Spasticity Mechanisms – for the Clinician

Spasticity, a classical clinical manifestation of an upper motor neuron lesion, has been traditionally and physiologically defined as a velocity dependent increase in muscle tone caused by the increased excitability of the muscle stretch reflex. Clinically spasticity manifests as an increased resistance offered by muscles to passive stretching (lengthening) and is often associated with other commonly observed phenomenon like clasp-knife phenomenon, increased tendon reflexes, clonus, and flexor and extensor spasms. The key to the increased excitability of the muscle stretch reflex (muscle tone) is the abnormal activity of muscle spindles which have an intricate relation with the innervations of the extrafusal muscle fibers at the spinal level (feed-back and feed-forward circuits) which are under influence of the supraspinal pathways (inhibitory and facilitatory). The reflex hyperexcitability develops over variable period of time following the primary lesion (brain or spinal cord) and involves adaptation in spinal neuronal circuitries caudal to the lesion. It is highly likely that in humans, reduction of spinal inhibitory mechanisms (in particular that of disynaptic reciprocal inhibition) is involved.
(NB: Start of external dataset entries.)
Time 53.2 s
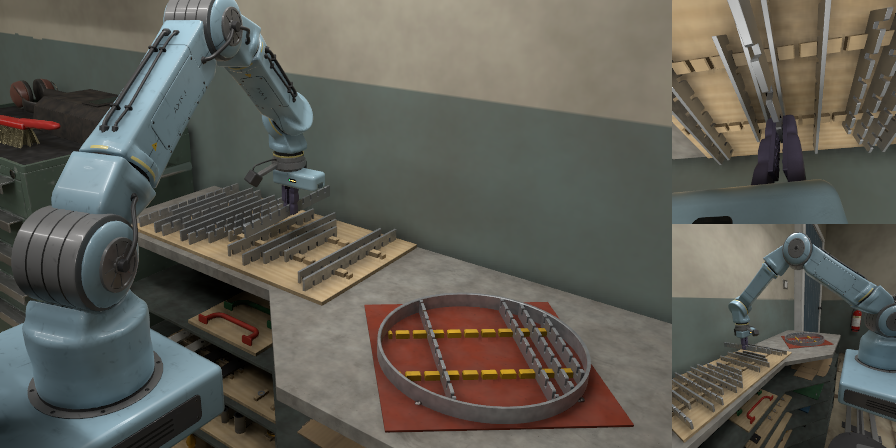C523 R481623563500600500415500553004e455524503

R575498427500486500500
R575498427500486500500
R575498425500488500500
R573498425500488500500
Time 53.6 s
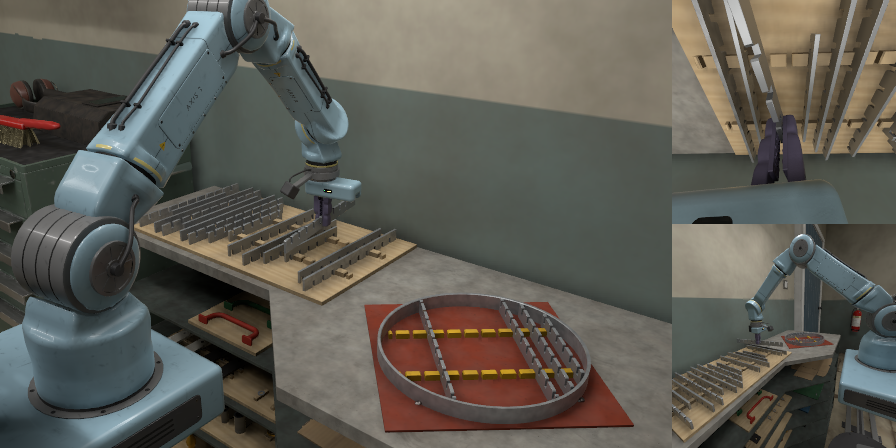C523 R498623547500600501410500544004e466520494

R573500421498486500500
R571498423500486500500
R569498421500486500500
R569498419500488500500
While simply speaking the increased muscle stretch reflex may be assumed to be due to an altered balance between the innervations of intra and extrafusal fibers in a muscle caused by loss of inhibitory supraspinal control, the delayed onset after lesion and the frequent reduction in reflex excitability over time, suggest plastic changes in the central nervous system following brain or spinal lesion. It seems highly likely that multiple mechanisms are operative in causation of human spasticity, many of which still remain to be fully elucidated. This will be apparent from the variable mechanisms of actions of anti-spasticity agents used in clinical practice.